Biting her lip, Annabelle considered this for a moment. “No,” she finally gave a sad look at Katy. “She’ll come in her own time. She’s probably dealing with a lot right now.”
“Damn, you are waaaay too nice a person,” Forest said from behind Katy, eliciting a small grin from Annabelle. “Plus, you are going about this situation in entirely the wrong way. You have everyone here at your beck-and-call, girly. Use it! Make Christine come here and keep you company! Tell us to get you chocolate! Get your lame-ass boyfriend to buy you some really expensive presents! Work the system.”
Laughing now, Annabelle was really glad that Forest and Katy were there. They truly were good friends. “Speaking of my lame-ass boyfriend,” she grinned and glanced towards the door. “Would one of you mind getting him for me?”
“Of course,” Forest agreed, done teasing Annabelle. “We’ll be right back.”
Smoothing back Annabelle’s hair, Katy looked at her friend lying in the bed. “You’ve been through a mess tonight, haven’t you?” she asked and then grinned. “And found out a whole bunch of crap, on top of it. But you still look beautiful. That is so not fair.”
Annabelle chuckled at Katy for a moment until Forest returned to the room.
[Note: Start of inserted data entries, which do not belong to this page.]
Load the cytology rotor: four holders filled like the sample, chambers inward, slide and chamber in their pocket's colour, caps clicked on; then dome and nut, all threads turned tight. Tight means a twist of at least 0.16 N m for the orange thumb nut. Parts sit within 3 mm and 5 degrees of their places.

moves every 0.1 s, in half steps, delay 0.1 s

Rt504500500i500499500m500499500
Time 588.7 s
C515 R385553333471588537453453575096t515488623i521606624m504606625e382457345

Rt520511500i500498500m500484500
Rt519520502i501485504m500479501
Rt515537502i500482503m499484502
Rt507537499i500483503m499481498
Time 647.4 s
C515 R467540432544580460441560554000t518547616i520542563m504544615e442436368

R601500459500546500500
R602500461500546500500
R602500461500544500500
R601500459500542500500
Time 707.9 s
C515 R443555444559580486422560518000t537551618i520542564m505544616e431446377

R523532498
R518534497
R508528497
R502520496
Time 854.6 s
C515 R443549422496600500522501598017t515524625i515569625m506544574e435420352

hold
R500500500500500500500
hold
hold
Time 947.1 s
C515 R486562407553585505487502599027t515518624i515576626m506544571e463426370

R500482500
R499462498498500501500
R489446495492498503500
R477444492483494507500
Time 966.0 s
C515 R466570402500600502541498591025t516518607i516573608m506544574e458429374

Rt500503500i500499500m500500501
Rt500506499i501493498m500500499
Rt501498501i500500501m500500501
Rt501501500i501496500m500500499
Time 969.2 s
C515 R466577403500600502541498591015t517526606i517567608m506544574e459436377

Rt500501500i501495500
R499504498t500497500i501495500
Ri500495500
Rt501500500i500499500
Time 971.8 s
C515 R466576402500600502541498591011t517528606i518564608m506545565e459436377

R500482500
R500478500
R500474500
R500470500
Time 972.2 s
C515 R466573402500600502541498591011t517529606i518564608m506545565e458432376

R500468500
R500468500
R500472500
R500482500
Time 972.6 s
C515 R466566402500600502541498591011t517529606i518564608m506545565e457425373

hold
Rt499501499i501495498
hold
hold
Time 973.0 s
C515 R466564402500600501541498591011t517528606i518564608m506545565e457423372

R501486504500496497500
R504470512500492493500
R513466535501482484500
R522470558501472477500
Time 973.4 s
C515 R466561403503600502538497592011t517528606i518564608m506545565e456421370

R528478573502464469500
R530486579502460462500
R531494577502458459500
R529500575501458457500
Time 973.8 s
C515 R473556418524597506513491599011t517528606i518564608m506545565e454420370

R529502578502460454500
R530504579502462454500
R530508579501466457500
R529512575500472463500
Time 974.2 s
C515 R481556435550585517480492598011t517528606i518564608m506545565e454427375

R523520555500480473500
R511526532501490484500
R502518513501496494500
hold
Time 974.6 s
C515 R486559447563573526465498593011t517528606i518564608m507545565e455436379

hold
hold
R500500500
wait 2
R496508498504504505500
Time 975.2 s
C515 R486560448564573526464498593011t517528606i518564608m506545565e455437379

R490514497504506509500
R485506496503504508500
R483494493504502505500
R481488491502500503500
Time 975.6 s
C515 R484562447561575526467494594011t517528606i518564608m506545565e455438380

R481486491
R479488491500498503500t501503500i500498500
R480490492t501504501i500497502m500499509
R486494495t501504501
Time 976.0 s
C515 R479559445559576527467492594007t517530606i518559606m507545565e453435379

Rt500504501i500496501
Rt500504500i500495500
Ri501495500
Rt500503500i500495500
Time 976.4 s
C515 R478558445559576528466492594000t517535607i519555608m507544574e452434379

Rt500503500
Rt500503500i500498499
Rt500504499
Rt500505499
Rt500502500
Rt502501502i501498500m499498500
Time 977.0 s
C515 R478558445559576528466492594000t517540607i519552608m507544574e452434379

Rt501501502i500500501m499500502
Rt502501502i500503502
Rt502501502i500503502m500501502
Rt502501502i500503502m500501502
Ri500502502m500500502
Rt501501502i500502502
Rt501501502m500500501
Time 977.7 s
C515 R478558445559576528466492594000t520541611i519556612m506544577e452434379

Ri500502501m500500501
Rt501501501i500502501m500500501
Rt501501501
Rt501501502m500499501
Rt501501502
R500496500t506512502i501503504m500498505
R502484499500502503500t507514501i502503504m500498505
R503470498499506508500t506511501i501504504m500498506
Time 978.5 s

The expression on his face was clear; he was distressed. “I can’t find Quinn,” he said slowly.
Crinkling her eyebrows in confusion, Annabelle looked at Forest. “What do you mean? Does Josh know where he went?”
Taking in a deep breath, Forest looked over at Katy, then back at Annabelle. “Josh isn’t there, either,” he said, his voice low. “The nurse at the station said they both left a few minutes ago together. And she said they both looked really angry.”
“Oh, no,” Annabelle said, shaking her head. “They must have heard Katy talking…”
“Good,” Katy couldn’t understand why her boyfriend looked so bothered by the news. “They’re probably going over to kick that guy’s ass. Which he deserves completely. Hi? Did you not just hear everything I was telling Annabelle?”
“You don’t understand,” Forest looked sincerely troubled as his eyes moved between the two girls before him. “Quinn is on probation. If he’s in any kind of trouble, especially something violent… they could send him back to juvi until he’s 21.”
“Oh, no,” Annabelle’s eyes grew wide. She hadn’t known about Quinn’s probation, and the last thing she wanted was to see him mess up the next three or four years of his future.
“Shit,” Katy said, but her expression was determined as she turned to Annabelle. “Are you ok if we leave you for a little while to save Quinn’s ass?”
“Please,” Annabelle insisted, wishing she felt well enough to get out of the hospital bed and join her friends. “Please, don’t let him do anything stupid.”
“I can’t promise that,” Katy smirked, but her expression turned serious once again. “But I’ll try to keep him out of jail.”
TO GIRLFIXER, JOEE, 7YEARS, CU-KID: THANK YOU ALL FOR REVIEWING THIS STORY! YOU GUYS HAVE ALWAYS BEEN THE BEST TO ME! I'M SO GLAD YOU DON'T HATE ME FOR MY HIATUS!
TO AKARUI, CUTEGIRL12356, AND THE ANONYMOUS POSTER: THANKS FOR TAKING THE TIME TO READ AND COMMENT. I REALLY APPRECIATE IT.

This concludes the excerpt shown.